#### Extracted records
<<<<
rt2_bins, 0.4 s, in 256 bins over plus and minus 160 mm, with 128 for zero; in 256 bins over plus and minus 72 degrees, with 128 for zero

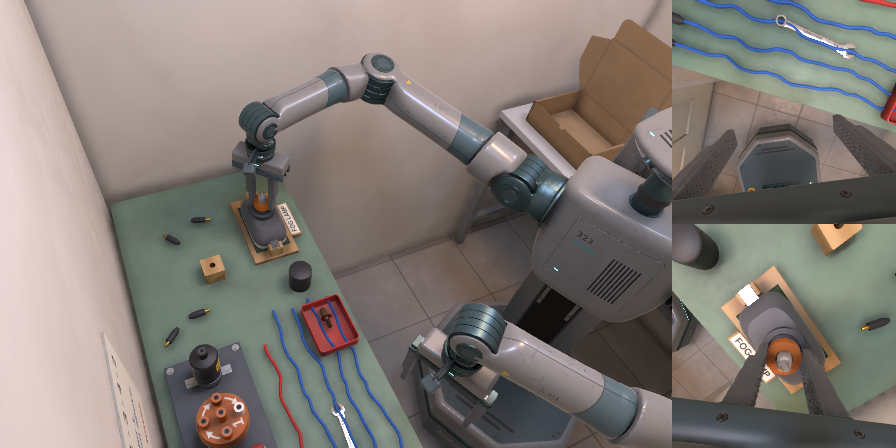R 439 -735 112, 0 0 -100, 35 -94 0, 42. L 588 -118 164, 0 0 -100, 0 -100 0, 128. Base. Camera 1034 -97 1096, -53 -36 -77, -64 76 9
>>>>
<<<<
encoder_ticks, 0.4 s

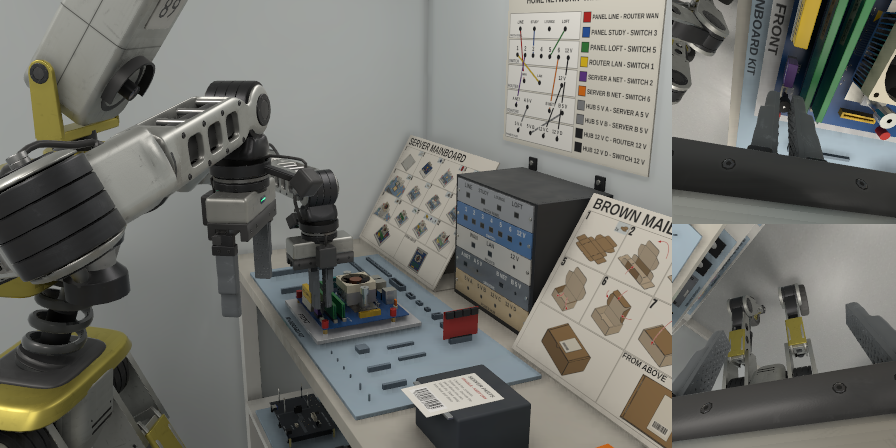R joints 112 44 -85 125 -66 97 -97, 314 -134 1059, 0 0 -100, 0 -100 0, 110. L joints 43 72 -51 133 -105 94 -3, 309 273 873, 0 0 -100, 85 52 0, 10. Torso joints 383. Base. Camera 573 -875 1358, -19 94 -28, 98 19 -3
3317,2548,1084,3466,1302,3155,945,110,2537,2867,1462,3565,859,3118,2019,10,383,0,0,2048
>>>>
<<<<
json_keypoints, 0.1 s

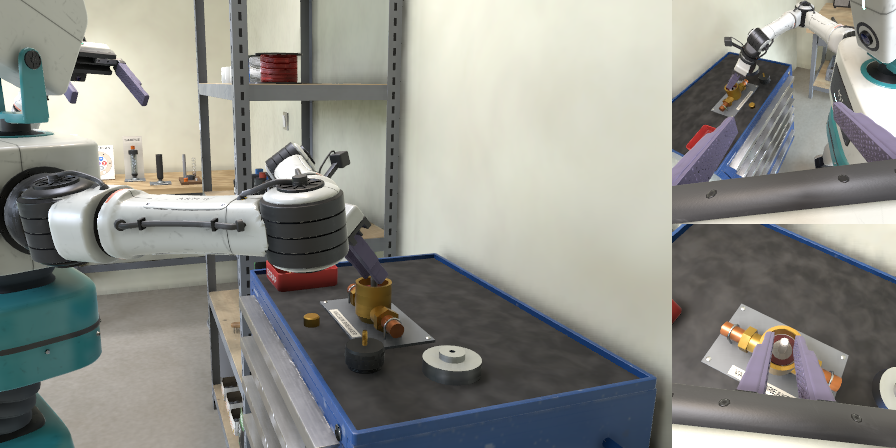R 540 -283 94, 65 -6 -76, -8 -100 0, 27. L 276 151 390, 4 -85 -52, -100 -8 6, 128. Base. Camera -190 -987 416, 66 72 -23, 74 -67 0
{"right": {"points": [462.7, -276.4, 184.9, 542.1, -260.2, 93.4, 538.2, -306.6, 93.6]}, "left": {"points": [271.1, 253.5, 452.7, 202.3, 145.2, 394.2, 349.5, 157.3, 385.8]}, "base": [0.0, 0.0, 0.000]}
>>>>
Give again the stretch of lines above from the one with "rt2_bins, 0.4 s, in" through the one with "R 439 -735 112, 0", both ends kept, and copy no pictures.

rt2_bins, 0.4 s, in 256 bins over plus and minus 160 mm, with 128 for zero; in 256 bins over plus and minus 72 degrees, with 128 for zero

R 439 -735 112, 0 0 -100, 35 -94 0, 42. L 588 -118 164, 0 0 -100, 0 -100 0, 128. Base. Camera 1034 -97 1096, -53 -36 -77, -64 76 9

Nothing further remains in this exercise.